Петька подхватил волчонка на руки, спустился по лестнице и пнул раза два испуганных коз. Жалобно мекнув, они бросились к дальней стене. Столпились там, как разгуляевские бабы у сельсовета на Первомай, и уставились друг на друга. Петька склонился над ямой, опуская в нее своего волчонка.
– Сегодня отдадим за тебя спирт, – шепнул он в яму. – Не бзди. Своих не бросаем.

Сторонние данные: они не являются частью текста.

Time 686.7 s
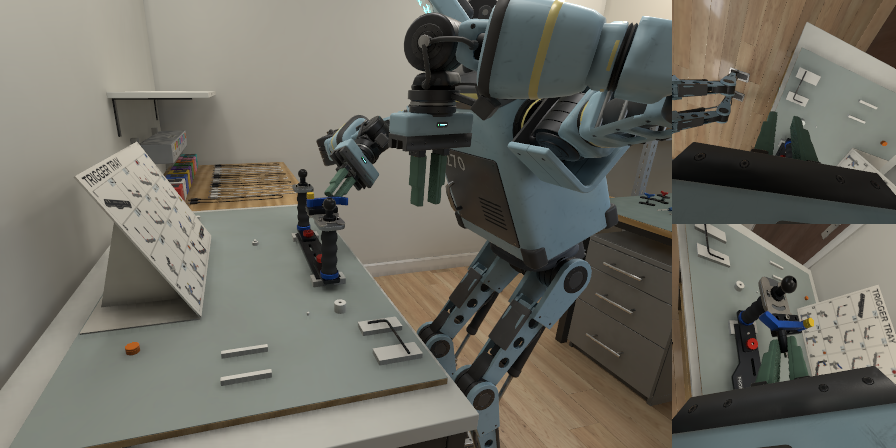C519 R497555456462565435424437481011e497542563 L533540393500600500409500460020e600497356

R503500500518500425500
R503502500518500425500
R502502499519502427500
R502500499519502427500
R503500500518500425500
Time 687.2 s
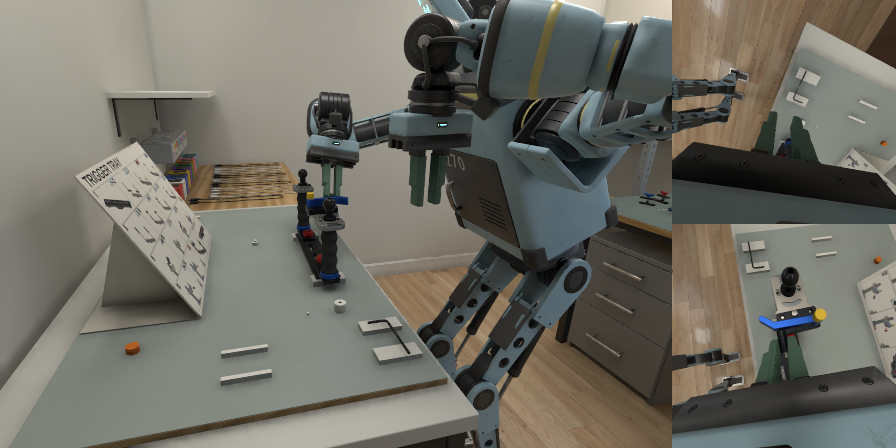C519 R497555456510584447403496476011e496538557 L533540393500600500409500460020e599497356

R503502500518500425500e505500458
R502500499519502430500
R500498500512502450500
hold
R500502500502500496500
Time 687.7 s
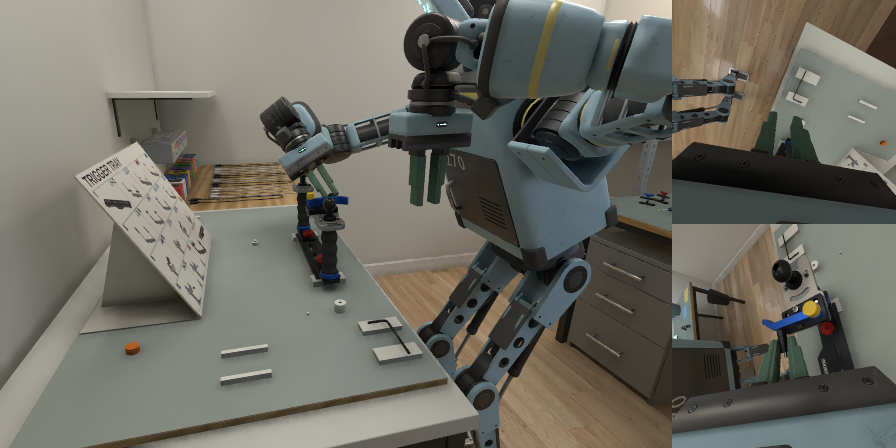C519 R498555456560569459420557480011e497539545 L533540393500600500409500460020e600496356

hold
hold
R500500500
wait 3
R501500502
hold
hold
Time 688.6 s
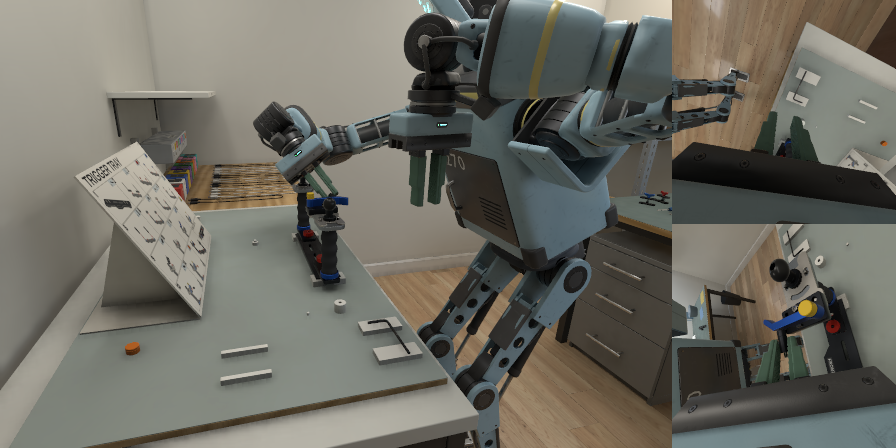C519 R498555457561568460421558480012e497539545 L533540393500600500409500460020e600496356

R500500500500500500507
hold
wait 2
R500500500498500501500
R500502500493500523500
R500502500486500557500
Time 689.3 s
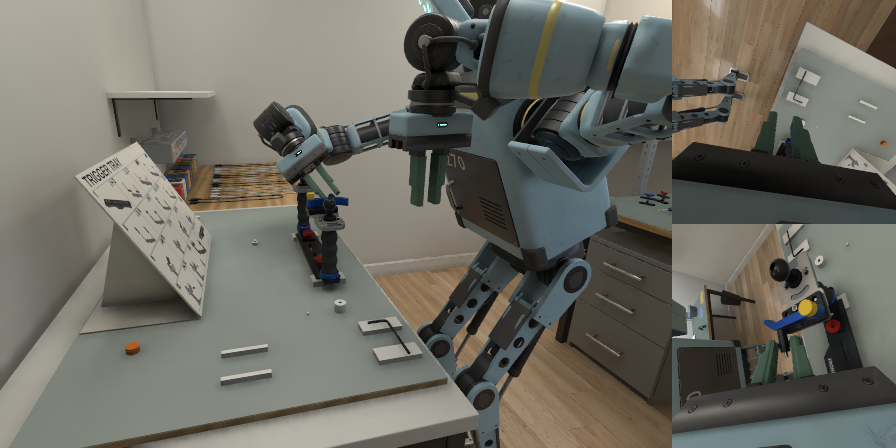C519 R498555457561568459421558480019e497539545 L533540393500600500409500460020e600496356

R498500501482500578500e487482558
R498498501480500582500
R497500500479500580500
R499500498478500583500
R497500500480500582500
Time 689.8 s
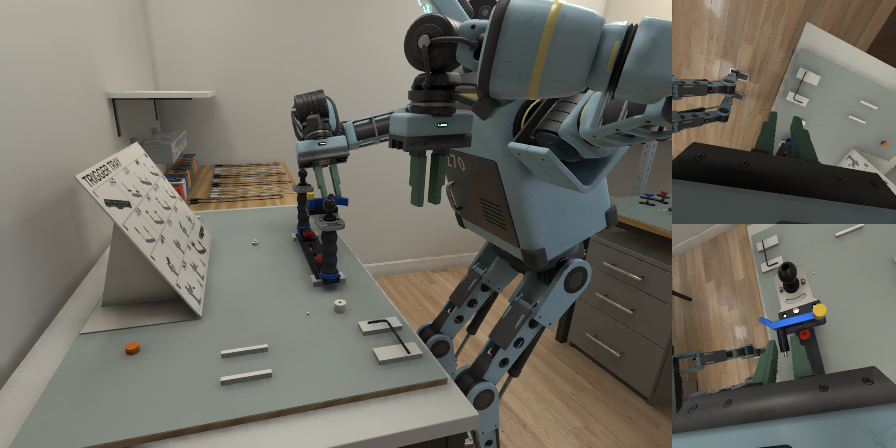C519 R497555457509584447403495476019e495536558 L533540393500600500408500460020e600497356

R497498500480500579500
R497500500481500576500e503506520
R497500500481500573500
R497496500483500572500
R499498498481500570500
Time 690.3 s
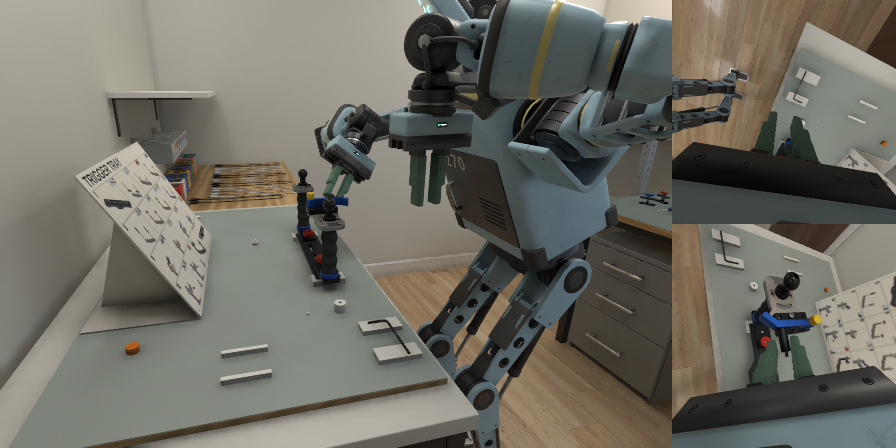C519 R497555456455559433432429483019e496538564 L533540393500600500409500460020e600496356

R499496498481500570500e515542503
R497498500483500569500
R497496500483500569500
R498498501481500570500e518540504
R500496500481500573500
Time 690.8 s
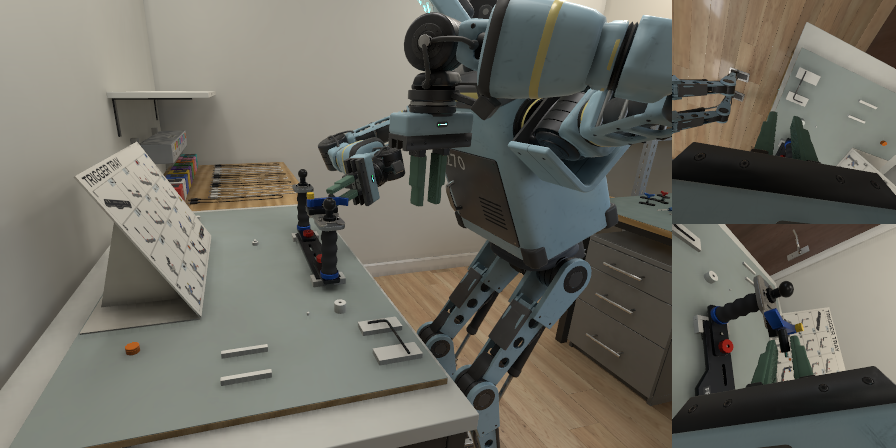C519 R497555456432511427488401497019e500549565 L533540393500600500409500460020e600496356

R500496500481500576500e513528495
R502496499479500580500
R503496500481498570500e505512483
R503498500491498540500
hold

Прикрыв яму досками, он снова забрался на сеновал и стал ждать Валерку с развединформацией. На улице уже начинало темнеть. Из дома доносились крики бабки Дарьи и деда Артема. Разобрать, что кричат, было невозможно.
* * *
Японца, про которого Петьке рассказал Валерка, звали Миянага Хиротаро. Во время боев на Халхин-Голе в тридцать девятом году он воевал на высоте под названием «Палец». Японцы по-своему называли ее «высота Фуи», но это не помогло им продержаться там больше четырех дней. Наши раздолбили их укрепленные позиции артиллерией, а потом выбивали уцелевших гранатами из лисьих нор. То же самое произошло две недели спустя на сопке Ирис-Улийн-Обо, куда выживший Хиротаро отступил с остатками своего полка. Японцы не хотели сдаваться и предпочитали разлететься в клочья от советских гранат, но Хиротаро служил в санитарной роте, поэтому, услышав русскую речь, выбросил из укрытия свой карабин. Кто-то ведь должен был заботиться о раненых солдатах в плену. Мертвый врач лечить не умеет.
Во время обмена пленными Хиротаро отказался возвращаться к своим и с тех пор ютился в том самом японском бараке, с которого когда-то начался разгуляевский лагерь.
В сорок втором году, чтобы получить разрешение на выход за ворота, он одними травами вылечил от триппера тогдашнего коменданта. На радостях тот расщедрился и позволил ему собирать свои травки в окрестном лесу. Когда за очередной дебош коменданта разжаловали и отправили на фронт, эти прогулки прекратились.
Весной сорок третьего после нашей победы под Сталинградом немцев окончательно погнали на запад, а Хиротаро высадил для охранников лагеря целую грядочку табака – в травах он действительно разбирался. К осени всю его ботву раскурили, не дождавшись, пока она просохнет как следует, а японцу предложили высказать свои пожелания. Думали – попросит жратвы, но он сказал, что хочет карандаш и тетрадку.
Тетрадка была нужна ему, чтобы описать всю свою жизнь для оставшихся в Нагасаки сыновей. До сорок третьего года он еще надеялся на возвращение в Японию, но после капитуляции фельдмаршала Паулюса пришел к выводу, что семьи своей ему уже не видать. Русские наступали на всех направлениях.